A technique of adjusting only one parameter at a time for each Control Space setting is used - along with measurements of the delivered shot weight - to determine the Control Space results, from which the Operating Space was selected as described above. Once the adjustment levels are known they can be incorporated into an automated actuation system and shot weight values can then be recorded for multiple actuations at each adjustment level. Typically, five adjustment levels are collected for each measured parameter. The actuation parameters are then selected individually based on those parameters that produce the shot weight with the lowest percentage difference from the target dosage.
Delivered shot weight values are collected with an automated actuation station and 4-place analytical balance using the Control Space actuation settings from Table 2. The results are shown in Table 3 along with the selected Operating Space values (shown in dark purple).

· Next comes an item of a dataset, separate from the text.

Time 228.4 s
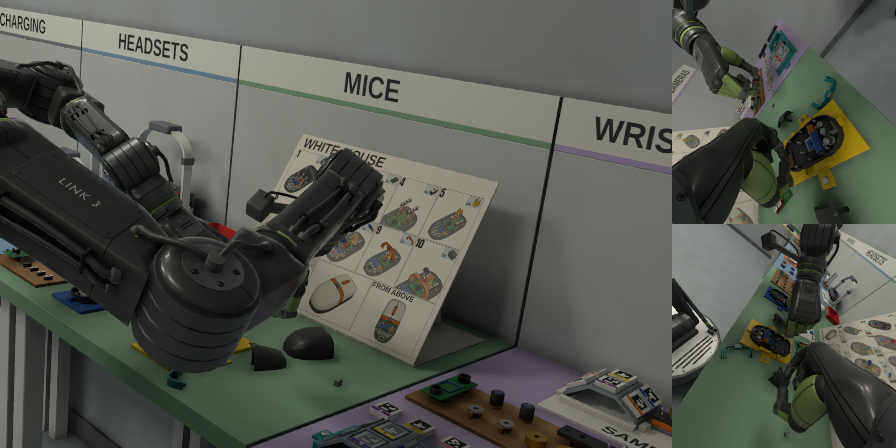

The variation as a function of stroke length, actuation velocity, return velocity, actuation acceleration and return acceleration are also plotted and analysed after five priming shots (Fig. 4). Each point on this plot represents the average of two consecutive shots taken with identical settings, for a total of 10 actuations and five plotted points.
Once all the parameters are tested in the Control Space, an analyst can determine the Optimised Set of Actuation Parameters Space as part of the Operating Space, as shown in Table 4.

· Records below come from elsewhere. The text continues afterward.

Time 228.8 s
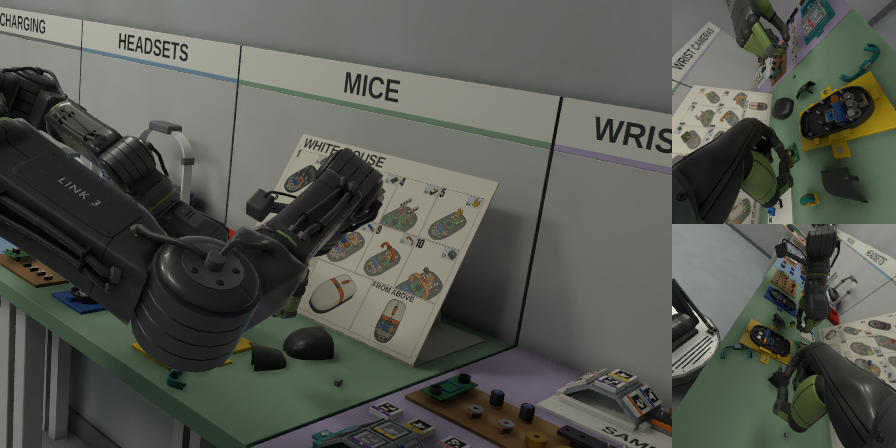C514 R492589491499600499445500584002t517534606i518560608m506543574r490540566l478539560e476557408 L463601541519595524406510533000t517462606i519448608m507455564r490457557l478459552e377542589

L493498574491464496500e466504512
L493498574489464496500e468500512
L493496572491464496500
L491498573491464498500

Applying QbD principles to determine actuation parameters can greatly reduce product development risks and potentially provide pharmaceutical companies with significant cost savings. Furthermore, the QbD principles used to determine actuation parameters in a multi-dose nasal spray device can be slightly modified to simulate in vitro performance for other dosage forms such as oral sprays, metered dose inhalers, and unit- and bi-dose nasal/oral spray devices.

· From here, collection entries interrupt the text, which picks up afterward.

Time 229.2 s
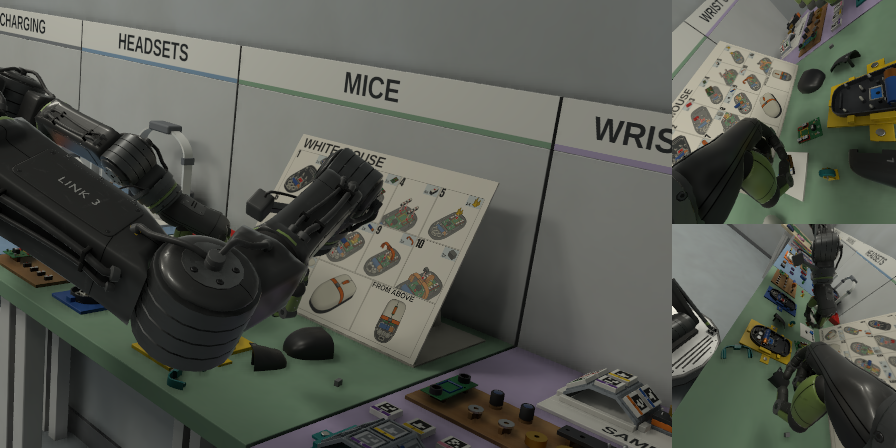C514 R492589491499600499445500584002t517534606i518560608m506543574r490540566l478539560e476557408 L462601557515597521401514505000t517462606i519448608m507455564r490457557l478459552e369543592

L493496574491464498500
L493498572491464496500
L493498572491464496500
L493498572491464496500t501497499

Together, global pharmaceutical organisations and delivery device companies can gain a competitive edge by working with analytical laboratories, such as West, an expert in applying QbD principles. Working with an outside laboratory reduces development time as well as the risk of selecting an inhalation spray device that may not be appropriate for a specific target indication. In addition, the overall quality of the regulatory submission is improved and promotes sound QbD principles, as advocated by industry2 and the FDA.3,4
Some drug makers remain unconvinced that studies should be performed, despite the fact that the FDA may ask for evidence that a hand-actuation study was used to produce test results for nasal spray devices. The FDA draft guidance is currently only a recommendation, and in cases where an inappropriate delivery device was chosen, a drug manufacturer may have to start the selection process anew, a process that is certain to be costly. Developing an appropriate Operating Space early in the drug development process is an investment in success that can help ensure that a multi-dose inhalation drug travels the shortest path to approval.
acknowledgement
The author would like to thank Dino J. Farina, Proveris Scientific Corporation, for his help in collecting the data used in this article.